Федор покраснел и, теряясь, забормотал, забывая немецкие слова;

— О, пожалуйста… Не стоит благодарности… Это не я, — но, поняв, что проговорился и что отказываться уже глупо, покраснел еще больше.

— Нет, нет, господин майор, я знаю — это вы. Мама послала меня поблагодарить вас…

Не зная, что сказать, Федор, стараясь справиться со смущением, неожиданно для себя спросил:

— А ваша мама дома?

— Если вы… пожалуйста…

Не понимая, зачем он это делает, Федор пошел по темному коридору и шагнул через порог открытой девушкой двери.

Старуха сидела в кресле и пытливо смотрела на вошедшего.

— Гутен таг, гнедиге фрау.

— Гутен таг, герр майор.

«Господи, как глупо» — подумал он и снова смутился.

— Я пришел не для того, чтобы выслушать благодарность.
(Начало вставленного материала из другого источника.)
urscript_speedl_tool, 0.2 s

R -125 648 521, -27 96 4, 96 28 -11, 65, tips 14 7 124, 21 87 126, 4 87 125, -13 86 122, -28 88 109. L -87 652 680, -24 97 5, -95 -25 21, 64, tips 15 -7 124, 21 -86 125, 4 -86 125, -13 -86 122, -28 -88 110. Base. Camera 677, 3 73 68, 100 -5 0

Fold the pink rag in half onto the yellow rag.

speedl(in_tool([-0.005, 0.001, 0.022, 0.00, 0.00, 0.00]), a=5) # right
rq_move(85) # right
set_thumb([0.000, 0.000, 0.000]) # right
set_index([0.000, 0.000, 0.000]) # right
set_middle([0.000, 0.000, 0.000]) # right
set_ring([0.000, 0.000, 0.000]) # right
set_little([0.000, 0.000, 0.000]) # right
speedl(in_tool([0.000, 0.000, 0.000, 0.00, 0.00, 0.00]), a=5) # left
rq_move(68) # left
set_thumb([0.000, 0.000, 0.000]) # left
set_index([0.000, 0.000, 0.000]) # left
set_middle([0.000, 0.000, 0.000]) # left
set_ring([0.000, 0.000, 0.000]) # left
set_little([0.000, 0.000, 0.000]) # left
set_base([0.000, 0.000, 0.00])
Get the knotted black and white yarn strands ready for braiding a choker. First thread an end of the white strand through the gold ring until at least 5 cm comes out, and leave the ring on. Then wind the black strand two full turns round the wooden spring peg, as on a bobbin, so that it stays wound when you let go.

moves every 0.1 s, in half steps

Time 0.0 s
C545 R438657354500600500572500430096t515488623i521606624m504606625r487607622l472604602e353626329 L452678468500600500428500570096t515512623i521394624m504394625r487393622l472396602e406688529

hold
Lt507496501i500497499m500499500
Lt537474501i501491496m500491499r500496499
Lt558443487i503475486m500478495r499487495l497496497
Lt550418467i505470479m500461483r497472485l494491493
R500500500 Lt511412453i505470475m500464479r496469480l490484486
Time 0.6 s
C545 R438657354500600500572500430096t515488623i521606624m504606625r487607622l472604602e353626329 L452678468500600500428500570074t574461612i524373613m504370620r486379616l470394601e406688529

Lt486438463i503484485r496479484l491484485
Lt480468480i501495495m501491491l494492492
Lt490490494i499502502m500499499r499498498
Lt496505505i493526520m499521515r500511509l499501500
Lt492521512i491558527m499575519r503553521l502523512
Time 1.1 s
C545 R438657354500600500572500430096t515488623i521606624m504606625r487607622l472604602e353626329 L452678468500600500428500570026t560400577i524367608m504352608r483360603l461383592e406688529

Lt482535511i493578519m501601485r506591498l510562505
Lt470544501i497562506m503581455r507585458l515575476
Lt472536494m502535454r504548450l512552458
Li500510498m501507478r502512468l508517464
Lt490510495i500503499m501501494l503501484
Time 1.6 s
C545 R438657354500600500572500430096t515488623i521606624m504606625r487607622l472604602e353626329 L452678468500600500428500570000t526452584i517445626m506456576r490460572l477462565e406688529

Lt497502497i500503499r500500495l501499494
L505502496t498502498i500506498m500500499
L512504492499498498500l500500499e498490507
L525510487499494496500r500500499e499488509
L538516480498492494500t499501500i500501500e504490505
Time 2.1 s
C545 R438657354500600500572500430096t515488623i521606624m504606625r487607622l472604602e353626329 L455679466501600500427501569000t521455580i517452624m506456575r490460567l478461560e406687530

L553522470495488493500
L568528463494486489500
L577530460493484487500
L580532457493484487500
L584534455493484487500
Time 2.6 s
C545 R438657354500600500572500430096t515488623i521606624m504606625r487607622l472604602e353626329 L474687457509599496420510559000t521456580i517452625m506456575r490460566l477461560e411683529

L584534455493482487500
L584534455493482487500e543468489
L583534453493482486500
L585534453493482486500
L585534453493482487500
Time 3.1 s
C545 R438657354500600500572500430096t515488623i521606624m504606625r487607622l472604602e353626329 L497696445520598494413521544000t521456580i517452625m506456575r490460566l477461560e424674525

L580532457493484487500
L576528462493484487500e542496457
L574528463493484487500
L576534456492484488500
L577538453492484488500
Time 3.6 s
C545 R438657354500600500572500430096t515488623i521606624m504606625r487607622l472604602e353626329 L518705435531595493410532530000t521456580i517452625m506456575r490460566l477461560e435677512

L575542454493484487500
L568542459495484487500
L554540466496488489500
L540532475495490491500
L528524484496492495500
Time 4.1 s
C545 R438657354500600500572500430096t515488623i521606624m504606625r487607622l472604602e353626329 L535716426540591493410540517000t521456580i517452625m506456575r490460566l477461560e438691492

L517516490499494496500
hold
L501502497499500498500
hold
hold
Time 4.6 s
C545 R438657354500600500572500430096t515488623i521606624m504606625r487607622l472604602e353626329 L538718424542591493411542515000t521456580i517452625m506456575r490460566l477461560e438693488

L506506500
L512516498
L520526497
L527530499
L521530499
Я хотел только сказать, что сделал это от всего сердца, что все мы… люди и… верим в одного Бога, — и совсем покраснел, потому что не думал о Боге с детства и давно считал себя неверующим, и подарок послал не от религиозности, а от минутного желания сделать что-нибудь хорошее. «Ничего это тебе не стоило и это ужасно стыдно. Ханжа!» — мысленно выругал он себя.

Старуха, заметив его смущение, может быть, впервые увидела русского офицера-человека с застенчивостью молодости.

— Я верю вам и поэтому благодарю вас.

— А я очень рад, что вы мне верите — этого вполне достаточно… Я всегда был бы рад, если… могу быть вам полезным чем-нибудь. Не поймите меня плохо, просто я слышал о вашем несчастьи…

Он подбирал слова, невольно стараясь произвести впечатление образованного офицера и хорошего человека, не столько потому, что это был он, сколько потому, что был русским и офицером перед немцами. Так было у многих советских офицеров и даже солдат.

Старуха, услышав о своем несчастьи от чужого, тоже покраснела.

— Это так не похоже, извините меня, на советских офицеров… И я рада, что нет правил без исключений.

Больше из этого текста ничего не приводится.